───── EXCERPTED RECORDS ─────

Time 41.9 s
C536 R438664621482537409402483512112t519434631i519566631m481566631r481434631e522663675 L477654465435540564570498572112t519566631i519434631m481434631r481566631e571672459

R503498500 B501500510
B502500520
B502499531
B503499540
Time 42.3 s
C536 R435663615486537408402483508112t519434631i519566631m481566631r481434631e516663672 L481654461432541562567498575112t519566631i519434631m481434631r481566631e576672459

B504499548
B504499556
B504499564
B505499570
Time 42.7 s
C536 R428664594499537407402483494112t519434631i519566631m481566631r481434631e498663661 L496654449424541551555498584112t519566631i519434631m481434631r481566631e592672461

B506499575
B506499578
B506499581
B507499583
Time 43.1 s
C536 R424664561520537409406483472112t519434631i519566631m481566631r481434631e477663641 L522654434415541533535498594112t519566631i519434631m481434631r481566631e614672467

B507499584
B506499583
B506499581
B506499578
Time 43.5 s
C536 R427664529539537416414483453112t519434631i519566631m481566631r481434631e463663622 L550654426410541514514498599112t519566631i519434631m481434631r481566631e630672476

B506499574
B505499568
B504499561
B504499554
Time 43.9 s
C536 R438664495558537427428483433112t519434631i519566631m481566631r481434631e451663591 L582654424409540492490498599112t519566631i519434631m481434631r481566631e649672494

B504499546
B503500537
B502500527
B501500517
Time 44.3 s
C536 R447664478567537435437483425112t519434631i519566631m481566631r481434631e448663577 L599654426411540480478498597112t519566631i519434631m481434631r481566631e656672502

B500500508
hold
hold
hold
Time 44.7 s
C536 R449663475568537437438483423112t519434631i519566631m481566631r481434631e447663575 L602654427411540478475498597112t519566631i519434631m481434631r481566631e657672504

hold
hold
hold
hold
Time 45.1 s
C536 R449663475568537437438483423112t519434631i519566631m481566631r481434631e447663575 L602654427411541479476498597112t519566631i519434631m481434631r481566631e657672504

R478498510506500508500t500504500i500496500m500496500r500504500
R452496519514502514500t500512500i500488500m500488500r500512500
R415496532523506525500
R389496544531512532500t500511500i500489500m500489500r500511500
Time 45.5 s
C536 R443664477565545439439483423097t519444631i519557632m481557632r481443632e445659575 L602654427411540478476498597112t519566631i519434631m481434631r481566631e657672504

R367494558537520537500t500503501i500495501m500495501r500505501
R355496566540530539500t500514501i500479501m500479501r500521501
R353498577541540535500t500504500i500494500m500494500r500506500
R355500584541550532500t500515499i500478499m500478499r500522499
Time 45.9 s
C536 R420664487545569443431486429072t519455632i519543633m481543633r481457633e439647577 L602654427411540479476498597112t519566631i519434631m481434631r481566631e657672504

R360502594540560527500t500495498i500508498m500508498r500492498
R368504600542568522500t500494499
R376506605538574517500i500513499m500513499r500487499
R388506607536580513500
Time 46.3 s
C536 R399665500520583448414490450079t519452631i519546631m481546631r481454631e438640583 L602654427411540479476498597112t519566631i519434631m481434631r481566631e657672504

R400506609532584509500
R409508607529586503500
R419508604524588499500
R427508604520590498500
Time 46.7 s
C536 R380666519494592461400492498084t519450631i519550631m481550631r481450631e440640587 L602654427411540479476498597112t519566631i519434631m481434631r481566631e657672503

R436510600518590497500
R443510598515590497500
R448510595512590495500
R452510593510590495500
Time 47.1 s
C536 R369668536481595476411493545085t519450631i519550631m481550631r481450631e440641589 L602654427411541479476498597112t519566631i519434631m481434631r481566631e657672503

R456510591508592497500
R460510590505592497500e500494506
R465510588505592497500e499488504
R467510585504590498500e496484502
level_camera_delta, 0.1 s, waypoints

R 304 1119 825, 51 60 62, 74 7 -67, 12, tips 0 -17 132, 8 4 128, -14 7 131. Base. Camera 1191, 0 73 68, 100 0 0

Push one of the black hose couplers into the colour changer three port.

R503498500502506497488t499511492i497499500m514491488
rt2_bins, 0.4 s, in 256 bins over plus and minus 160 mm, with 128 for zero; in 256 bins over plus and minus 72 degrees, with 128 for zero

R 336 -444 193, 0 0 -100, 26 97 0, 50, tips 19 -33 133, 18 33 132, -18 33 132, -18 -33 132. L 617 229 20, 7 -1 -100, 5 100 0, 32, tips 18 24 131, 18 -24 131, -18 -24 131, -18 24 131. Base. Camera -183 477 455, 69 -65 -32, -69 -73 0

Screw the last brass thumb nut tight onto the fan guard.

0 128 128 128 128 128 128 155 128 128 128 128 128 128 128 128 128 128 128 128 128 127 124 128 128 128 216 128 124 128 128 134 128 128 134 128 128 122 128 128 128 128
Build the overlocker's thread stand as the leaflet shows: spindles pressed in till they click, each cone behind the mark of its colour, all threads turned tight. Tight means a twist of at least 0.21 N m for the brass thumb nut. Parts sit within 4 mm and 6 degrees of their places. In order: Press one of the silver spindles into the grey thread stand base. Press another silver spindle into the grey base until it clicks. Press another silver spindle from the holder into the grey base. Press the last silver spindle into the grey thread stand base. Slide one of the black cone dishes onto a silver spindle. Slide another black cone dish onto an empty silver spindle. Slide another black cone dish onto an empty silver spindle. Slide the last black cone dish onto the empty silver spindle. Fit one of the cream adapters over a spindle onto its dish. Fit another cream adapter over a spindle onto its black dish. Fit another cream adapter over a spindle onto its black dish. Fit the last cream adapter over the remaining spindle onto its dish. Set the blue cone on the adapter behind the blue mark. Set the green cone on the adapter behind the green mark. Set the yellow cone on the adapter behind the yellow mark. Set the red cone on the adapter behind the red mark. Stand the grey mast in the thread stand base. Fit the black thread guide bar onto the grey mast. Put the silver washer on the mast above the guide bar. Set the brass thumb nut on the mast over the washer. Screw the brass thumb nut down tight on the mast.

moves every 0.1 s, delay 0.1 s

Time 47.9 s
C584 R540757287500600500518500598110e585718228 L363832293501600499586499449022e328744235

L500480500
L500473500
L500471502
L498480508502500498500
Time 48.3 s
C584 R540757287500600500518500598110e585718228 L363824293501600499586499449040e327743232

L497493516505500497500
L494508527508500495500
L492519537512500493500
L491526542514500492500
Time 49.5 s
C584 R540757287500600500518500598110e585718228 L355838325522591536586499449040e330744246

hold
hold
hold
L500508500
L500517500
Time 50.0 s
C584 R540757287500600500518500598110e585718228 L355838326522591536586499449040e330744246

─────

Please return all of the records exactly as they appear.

Time 41.9 s
C536 R438664621482537409402483512112t519434631i519566631m481566631r481434631e522663675 L477654465435540564570498572112t519566631i519434631m481434631r481566631e571672459

R503498500 B501500510
B502500520
B502499531
B503499540
Time 42.3 s
C536 R435663615486537408402483508112t519434631i519566631m481566631r481434631e516663672 L481654461432541562567498575112t519566631i519434631m481434631r481566631e576672459

B504499548
B504499556
B504499564
B505499570
Time 42.7 s
C536 R428664594499537407402483494112t519434631i519566631m481566631r481434631e498663661 L496654449424541551555498584112t519566631i519434631m481434631r481566631e592672461

B506499575
B506499578
B506499581
B507499583
Time 43.1 s
C536 R424664561520537409406483472112t519434631i519566631m481566631r481434631e477663641 L522654434415541533535498594112t519566631i519434631m481434631r481566631e614672467

B507499584
B506499583
B506499581
B506499578
Time 43.5 s
C536 R427664529539537416414483453112t519434631i519566631m481566631r481434631e463663622 L550654426410541514514498599112t519566631i519434631m481434631r481566631e630672476

B506499574
B505499568
B504499561
B504499554
Time 43.9 s
C536 R438664495558537427428483433112t519434631i519566631m481566631r481434631e451663591 L582654424409540492490498599112t519566631i519434631m481434631r481566631e649672494

B504499546
B503500537
B502500527
B501500517
Time 44.3 s
C536 R447664478567537435437483425112t519434631i519566631m481566631r481434631e448663577 L599654426411540480478498597112t519566631i519434631m481434631r481566631e656672502

B500500508
hold
hold
hold
Time 44.7 s
C536 R449663475568537437438483423112t519434631i519566631m481566631r481434631e447663575 L602654427411540478475498597112t519566631i519434631m481434631r481566631e657672504

hold
hold
hold
hold
Time 45.1 s
C536 R449663475568537437438483423112t519434631i519566631m481566631r481434631e447663575 L602654427411541479476498597112t519566631i519434631m481434631r481566631e657672504

R478498510506500508500t500504500i500496500m500496500r500504500
R452496519514502514500t500512500i500488500m500488500r500512500
R415496532523506525500
R389496544531512532500t500511500i500489500m500489500r500511500
Time 45.5 s
C536 R443664477565545439439483423097t519444631i519557632m481557632r481443632e445659575 L602654427411540478476498597112t519566631i519434631m481434631r481566631e657672504

R367494558537520537500t500503501i500495501m500495501r500505501
R355496566540530539500t500514501i500479501m500479501r500521501
R353498577541540535500t500504500i500494500m500494500r500506500
R355500584541550532500t500515499i500478499m500478499r500522499
Time 45.9 s
C536 R420664487545569443431486429072t519455632i519543633m481543633r481457633e439647577 L602654427411540479476498597112t519566631i519434631m481434631r481566631e657672504

R360502594540560527500t500495498i500508498m500508498r500492498
R368504600542568522500t500494499
R376506605538574517500i500513499m500513499r500487499
R388506607536580513500
Time 46.3 s
C536 R399665500520583448414490450079t519452631i519546631m481546631r481454631e438640583 L602654427411540479476498597112t519566631i519434631m481434631r481566631e657672504

R400506609532584509500
R409508607529586503500
R419508604524588499500
R427508604520590498500
Time 46.7 s
C536 R380666519494592461400492498084t519450631i519550631m481550631r481450631e440640587 L602654427411540479476498597112t519566631i519434631m481434631r481566631e657672503

R436510600518590497500
R443510598515590497500
R448510595512590495500
R452510593510590495500
Time 47.1 s
C536 R369668536481595476411493545085t519450631i519550631m481550631r481450631e440641589 L602654427411541479476498597112t519566631i519434631m481434631r481566631e657672503

R456510591508592497500
R460510590505592497500e500494506
R465510588505592497500e499488504
R467510585504590498500e496484502
level_camera_delta, 0.1 s, waypoints

R 304 1119 825, 51 60 62, 74 7 -67, 12, tips 0 -17 132, 8 4 128, -14 7 131. Base. Camera 1191, 0 73 68, 100 0 0

Push one of the black hose couplers into the colour changer three port.

R503498500502506497488t499511492i497499500m514491488
rt2_bins, 0.4 s, in 256 bins over plus and minus 160 mm, with 128 for zero; in 256 bins over plus and minus 72 degrees, with 128 for zero

R 336 -444 193, 0 0 -100, 26 97 0, 50, tips 19 -33 133, 18 33 132, -18 33 132, -18 -33 132. L 617 229 20, 7 -1 -100, 5 100 0, 32, tips 18 24 131, 18 -24 131, -18 -24 131, -18 24 131. Base. Camera -183 477 455, 69 -65 -32, -69 -73 0

Screw the last brass thumb nut tight onto the fan guard.

0 128 128 128 128 128 128 155 128 128 128 128 128 128 128 128 128 128 128 128 128 127 124 128 128 128 216 128 124 128 128 134 128 128 134 128 128 122 128 128 128 128
Build the overlocker's thread stand as the leaflet shows: spindles pressed in till they click, each cone behind the mark of its colour, all threads turned tight. Tight means a twist of at least 0.21 N m for the brass thumb nut. Parts sit within 4 mm and 6 degrees of their places. In order: Press one of the silver spindles into the grey thread stand base. Press another silver spindle into the grey base until it clicks. Press another silver spindle from the holder into the grey base. Press the last silver spindle into the grey thread stand base. Slide one of the black cone dishes onto a silver spindle. Slide another black cone dish onto an empty silver spindle. Slide another black cone dish onto an empty silver spindle. Slide the last black cone dish onto the empty silver spindle. Fit one of the cream adapters over a spindle onto its dish. Fit another cream adapter over a spindle onto its black dish. Fit another cream adapter over a spindle onto its black dish. Fit the last cream adapter over the remaining spindle onto its dish. Set the blue cone on the adapter behind the blue mark. Set the green cone on the adapter behind the green mark. Set the yellow cone on the adapter behind the yellow mark. Set the red cone on the adapter behind the red mark. Stand the grey mast in the thread stand base. Fit the black thread guide bar onto the grey mast. Put the silver washer on the mast above the guide bar. Set the brass thumb nut on the mast over the washer. Screw the brass thumb nut down tight on the mast.

moves every 0.1 s, delay 0.1 s

Time 47.9 s
C584 R540757287500600500518500598110e585718228 L363832293501600499586499449022e328744235

L500480500
L500473500
L500471502
L498480508502500498500
Time 48.3 s
C584 R540757287500600500518500598110e585718228 L363824293501600499586499449040e327743232

L497493516505500497500
L494508527508500495500
L492519537512500493500
L491526542514500492500
Time 49.5 s
C584 R540757287500600500518500598110e585718228 L355838325522591536586499449040e330744246

hold
hold
hold
L500508500
L500517500
Time 50.0 s
C584 R540757287500600500518500598110e585718228 L355838326522591536586499449040e330744246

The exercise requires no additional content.